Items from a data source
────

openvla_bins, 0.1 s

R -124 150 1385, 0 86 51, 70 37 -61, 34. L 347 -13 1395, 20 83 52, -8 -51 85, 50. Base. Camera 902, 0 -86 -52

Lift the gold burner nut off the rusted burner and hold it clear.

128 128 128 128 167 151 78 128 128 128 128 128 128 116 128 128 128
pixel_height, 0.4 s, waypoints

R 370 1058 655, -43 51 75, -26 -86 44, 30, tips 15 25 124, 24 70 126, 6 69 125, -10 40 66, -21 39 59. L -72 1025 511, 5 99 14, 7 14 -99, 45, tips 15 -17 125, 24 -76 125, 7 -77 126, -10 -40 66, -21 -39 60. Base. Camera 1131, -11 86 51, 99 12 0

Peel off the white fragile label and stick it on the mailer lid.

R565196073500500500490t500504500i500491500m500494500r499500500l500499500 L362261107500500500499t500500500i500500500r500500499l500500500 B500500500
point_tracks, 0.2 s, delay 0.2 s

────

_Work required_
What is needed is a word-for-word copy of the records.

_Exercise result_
openvla_bins, 0.1 s

R -124 150 1385, 0 86 51, 70 37 -61, 34. L 347 -13 1395, 20 83 52, -8 -51 85, 50. Base. Camera 902, 0 -86 -52

Lift the gold burner nut off the rusted burner and hold it clear.

128 128 128 128 167 151 78 128 128 128 128 128 128 116 128 128 128
pixel_height, 0.4 s, waypoints

R 370 1058 655, -43 51 75, -26 -86 44, 30, tips 15 25 124, 24 70 126, 6 69 125, -10 40 66, -21 39 59. L -72 1025 511, 5 99 14, 7 14 -99, 45, tips 15 -17 125, 24 -76 125, 7 -77 126, -10 -40 66, -21 -39 60. Base. Camera 1131, -11 86 51, 99 12 0

Peel off the white fragile label and stick it on the mailer lid.

R565196073500500500490t500504500i500491500m500494500r499500500l500499500 L362261107500500500499t500500500i500500500r500500499l500500500 B500500500
point_tracks, 0.2 s, delay 0.2 s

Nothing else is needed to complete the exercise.